For me, at that time, H. Simon was nothing more than an economist who had won the Nobel Prize and who had come to give courses to businessmen in my uncle's company, where my father also gave courses. At that time I was a chemistry student not very fanatic, and there was no connection between me and Herbert Simon in the fields of interest of both.

In 1985, when I was in the third year of my Chemistry degree, my uncle Jorge, who at that time had refounded SADOI as the Sociedad Argentina de Orientación Informática [Argentine Society for Technology Guidance], invited me to teach LOGO and BASIC classes there. Like my father (and Herbert Simon), I was also going to teach courses in SADOI...

In that second foundation of SADOI I learned about computers and of course I learned to program in LOGO, the “language of the little turtle”. I had a lot of fun teaching classes and I continued that way until I received my Bachelor's Degree in Chemistry in 1990, the year my father died.
That year I left SADOI, and far from looking for my career horizon between test tubes and Erlenmeyer glasses, I fully embraced what was my passion, and was to become my job to this day: the integration of technology in education. In this way, the key role that my uncle Jorge would have in my working life was confirmed. Still, H. Simon was just a Nobel-winning economist my uncle had brought to Argentina. The dots remained unconnected.

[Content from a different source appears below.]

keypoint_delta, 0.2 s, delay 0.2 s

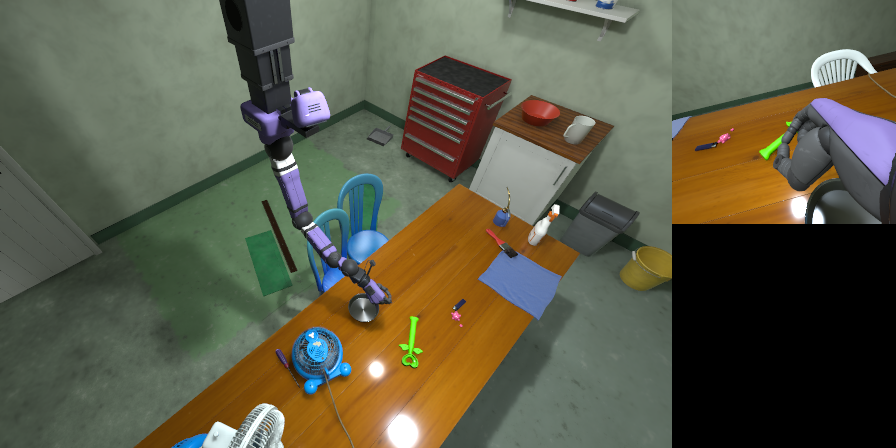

My first trip to MIT: getting to know the StarLogo

In 2001, I was preparing a trip to a conference in the US on technology and education (NECC organized by ISTE). It was an event that I had already attended several times since 1992 and that always caught me because of its immense offer in education and technology. The menu included a very profuse trade show in educational software as well as numerous presentations and talks. To give an idea of ​​the importance of this event, in one of its editions, in 1996, one of the main speakers had been none other than Bill Gates, founder of Microsoft.

I was then preparing the trip to the congress (I had to ask permission from the authorities of the school where I worked) when I read a story in the argentine newspaper La Nación about a course at MIT for Argentine teachers related to science and technology. The invitation came from none other than the MIT Club in Argentina.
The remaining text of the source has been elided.